Verification / Alternative check:
We can attempt to set up an equation. Suppose we mix x litres of solution 1 and y litres of solution 2. Milk in mixture = (7/12)x + (6/17)y. Total volume = x + y. The required condition is [(7/12)x + (6/17)y] / (x + y) = 1/3. When we simplify this equation, we end up with a condition that cannot be satisfied with positive x and y simultaneously, reinforcing the argument that the target concentration lies outside the achievable range.

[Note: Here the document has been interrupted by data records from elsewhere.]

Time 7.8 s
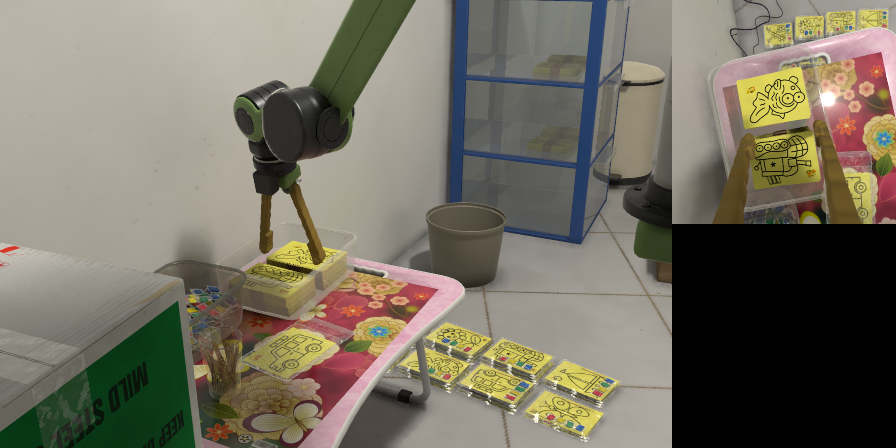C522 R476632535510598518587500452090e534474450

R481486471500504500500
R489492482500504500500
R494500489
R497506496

Why Other Options Are Wrong:
Options 7 : 12, 8 : 13 and 9 : 4 all correspond to some assumed mixing ratios, but none of them can produce the required final milk fraction of 1/3 because any mixture of the two given solutions remains between 7/12 and 6/17 in milk concentration. Thus, these numeric mixing ratios do not satisfy the concentration requirement.

Common Pitfalls:
Students often try to solve for specific x : y without first checking whether the target concentration is feasible. Another common error is to average the ratios incorrectly or to think that any target between the two water ratios, rather than milk fractions, is achievable. Always compare the actual concentration fractions and ensure that the target lies between them before attempting detailed algebra.

Final Answer:
The desired mixture with milk : water = 1 : 2 cannot be obtained by mixing only the two given solutions, so the correct choice is “Not possible with these two solutions”.